Resources and budgets allocated to this work

The resource deployed to this second theme is primarily in our Digital Technology and Safety and Surveillance groups and is integrated with other work rather than dedicated only to AI. Across the organisation we have in the region of 15 FTE engaged in this work.

Part 3 – The MHRA as an organisation that makes evidence-based decisions that impact on public and patient safety, where that evidence is often supplied by third parties

As a regulator of medical products we consider submissions, inspect premises and examine data relating to the products, protocols and practices we regulate. Increasingly we expect to AI to feature in how those we regulate undertake their activities and generate evidence. We need to ensure we understand the impact of that in order to continue to regulate effectively.

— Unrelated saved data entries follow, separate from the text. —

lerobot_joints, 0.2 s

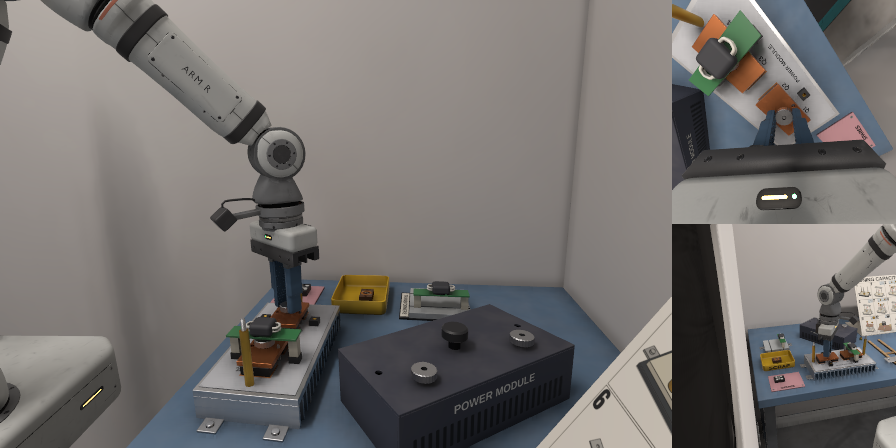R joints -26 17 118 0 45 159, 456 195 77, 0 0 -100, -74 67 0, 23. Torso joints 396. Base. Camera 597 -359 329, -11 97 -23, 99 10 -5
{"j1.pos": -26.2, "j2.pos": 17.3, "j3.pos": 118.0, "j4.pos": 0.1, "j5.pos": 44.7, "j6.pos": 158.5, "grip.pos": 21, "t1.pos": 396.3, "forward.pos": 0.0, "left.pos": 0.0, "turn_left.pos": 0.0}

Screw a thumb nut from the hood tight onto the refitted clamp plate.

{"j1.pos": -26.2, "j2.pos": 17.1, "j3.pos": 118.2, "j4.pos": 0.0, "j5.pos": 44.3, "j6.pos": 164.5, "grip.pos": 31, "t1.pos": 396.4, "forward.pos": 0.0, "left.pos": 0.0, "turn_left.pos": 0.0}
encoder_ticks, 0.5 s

Since 2020, we have made extensive efforts both to engage the pharmaceutical industry in their use of AI for vigilance purposes and to optimise our own systems using the technology. There is a robust legal framework for pharmacovigilance activities and whilst there is no specific reference to AI within the regulations, there are requirements around quality management systems to provide assurance about the standards under which data is processed.

We are also collaborating with international regulatory bodies and pharmaceutical industry through the Council for International Organizations of Medical Sciences to develop best practice in use of AI across organisations, with a view to international alignment of expectations to avoid burden on both industry and regulators.

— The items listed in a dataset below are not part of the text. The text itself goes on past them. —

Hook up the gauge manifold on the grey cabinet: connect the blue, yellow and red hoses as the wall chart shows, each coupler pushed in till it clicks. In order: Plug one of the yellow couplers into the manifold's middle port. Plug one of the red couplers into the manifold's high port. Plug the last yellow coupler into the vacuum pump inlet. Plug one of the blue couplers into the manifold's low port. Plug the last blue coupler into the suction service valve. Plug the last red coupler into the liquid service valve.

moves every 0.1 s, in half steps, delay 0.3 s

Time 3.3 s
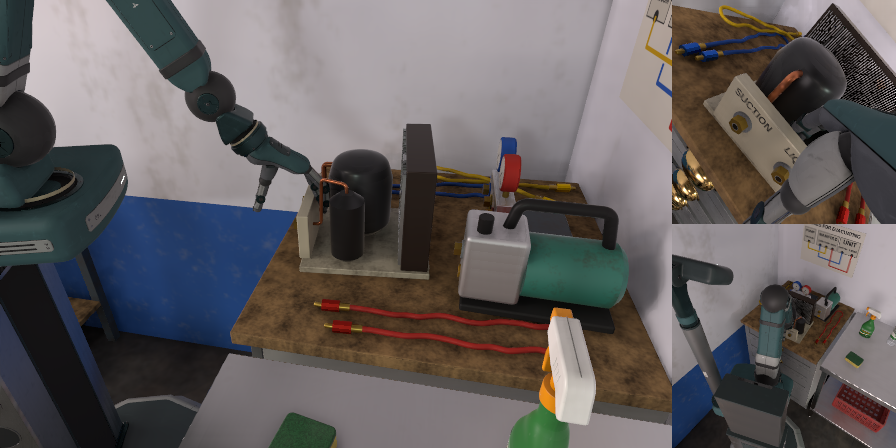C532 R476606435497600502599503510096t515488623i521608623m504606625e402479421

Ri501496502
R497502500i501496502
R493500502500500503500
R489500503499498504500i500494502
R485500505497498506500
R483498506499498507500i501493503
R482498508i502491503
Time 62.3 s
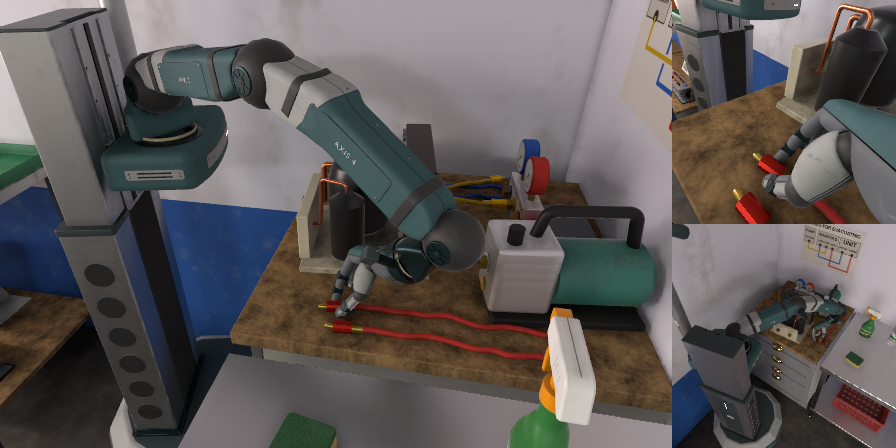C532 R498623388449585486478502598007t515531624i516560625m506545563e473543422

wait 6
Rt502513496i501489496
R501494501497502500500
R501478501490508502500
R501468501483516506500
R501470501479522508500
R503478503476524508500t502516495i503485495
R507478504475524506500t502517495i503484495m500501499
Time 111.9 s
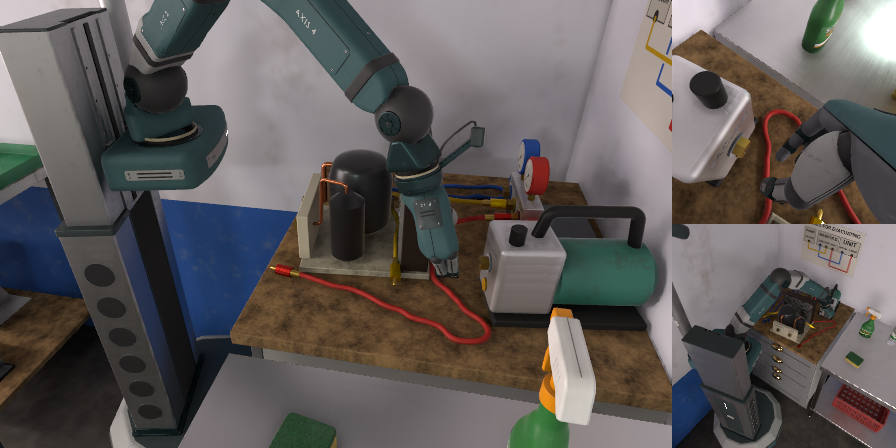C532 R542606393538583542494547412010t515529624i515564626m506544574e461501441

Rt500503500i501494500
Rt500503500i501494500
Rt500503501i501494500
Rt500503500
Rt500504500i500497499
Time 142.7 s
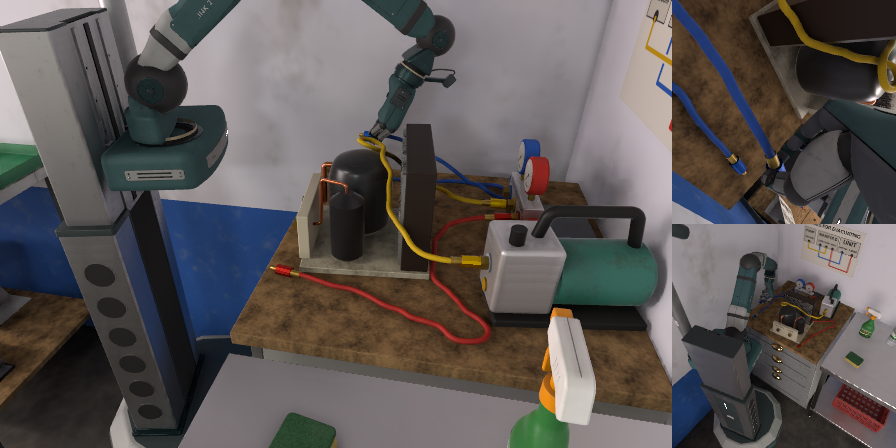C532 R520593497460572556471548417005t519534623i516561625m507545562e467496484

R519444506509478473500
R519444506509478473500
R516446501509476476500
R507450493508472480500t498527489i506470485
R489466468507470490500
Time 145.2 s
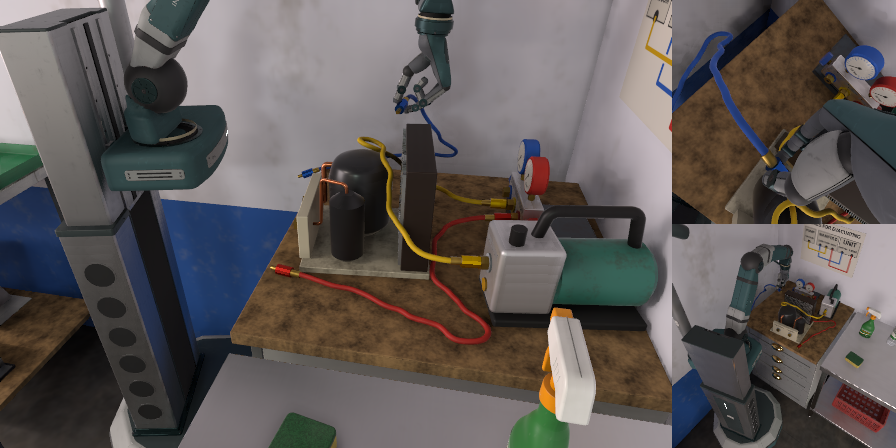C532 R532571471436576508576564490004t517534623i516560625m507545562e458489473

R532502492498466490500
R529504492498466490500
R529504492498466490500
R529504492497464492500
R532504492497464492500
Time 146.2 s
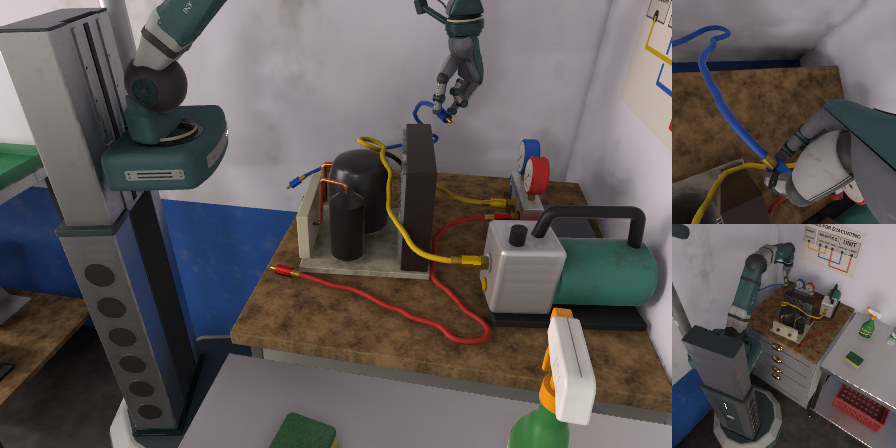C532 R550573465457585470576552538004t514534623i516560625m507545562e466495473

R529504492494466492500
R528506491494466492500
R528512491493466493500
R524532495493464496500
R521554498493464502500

Many of the changes our customers make will not impact on how we regulate. The questions that we as the regulator need to ask to determine whether a product is safe do not change, when the nature of the evidence we consider changes, for instance the use of in silico data in the place of animal models. What may change is the pace at which new medicines can be developed for example through the use of AI to reduce the costs and time invested in failed molecules. It is also likely to impact on clinical trial design and is an enabler of personalised medicines. The MHRA’s horizon scanning, scientific advice and accelerated access pathways for innovative products, as well as our strong focus on regulatory science, including our recently announced discovery on Centres of Excellence for Regulatory Science, will enable us to ensure our regulatory pathways are sufficiently agile and robust to respond to these changes.

Conclusion

The MHRA recognises the transformative potential of AI in shaping the future of healthcare and the significant contribution AI can make across all its regulatory functions. We have adopted the five key principles set out in the Pro-innovation approach to the regulation of AI and we are determined to embrace emerging technologies with vigilance and foresight, to ensure that we use them effectively for the greater good of public health.

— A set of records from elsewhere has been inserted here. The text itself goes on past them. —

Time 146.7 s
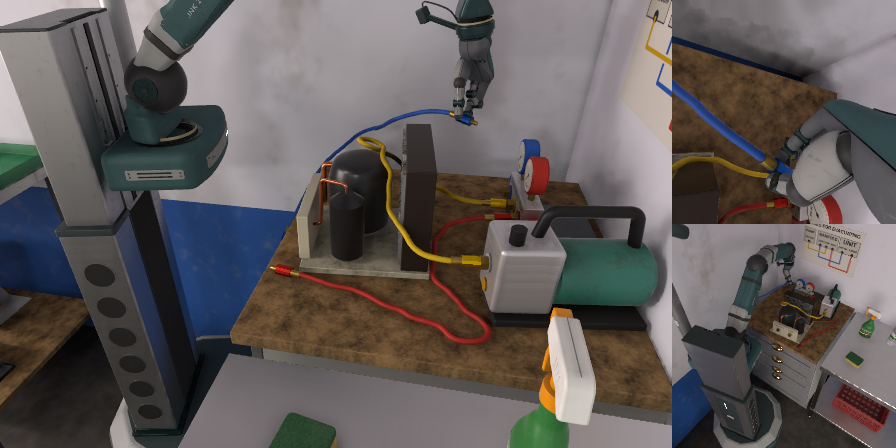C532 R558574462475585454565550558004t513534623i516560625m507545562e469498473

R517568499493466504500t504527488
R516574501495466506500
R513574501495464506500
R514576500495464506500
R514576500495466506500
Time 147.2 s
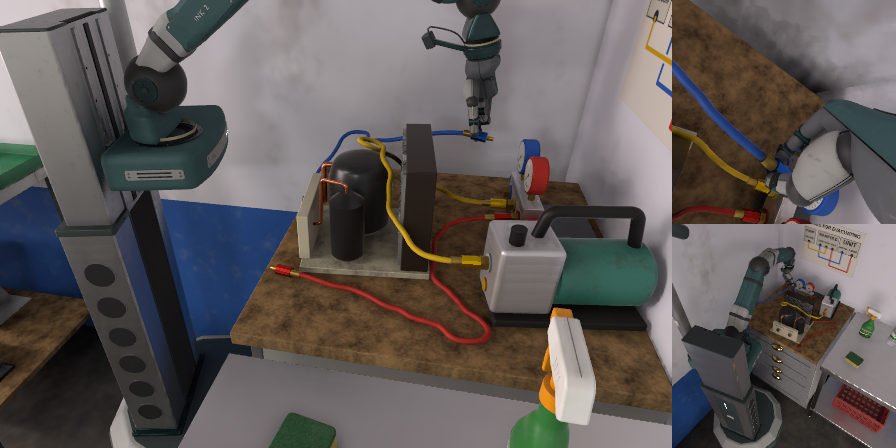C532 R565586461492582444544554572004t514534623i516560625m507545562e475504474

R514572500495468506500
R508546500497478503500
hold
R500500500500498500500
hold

We are committed to taking a proportionate approach to regulating AI medical products, which takes into account the unique challenges of these products. Our collaboration with the IMDRF and in particular our partnership with the US FDA and Health Canada, will ensure safe and responsible use of AI in medical products and keep the UK at the forefront of international best practice.

As a public service organisation delivering time critical decisions, and as an organisation that makes evidence-based decisions that impact on public and patient safety, we are committed to exploring opportunities to make best use of AI. We are committed to embracing AI responsibly, in alignment with the five key principles, to protecting public health and advancing innovation in the healthcare landscape.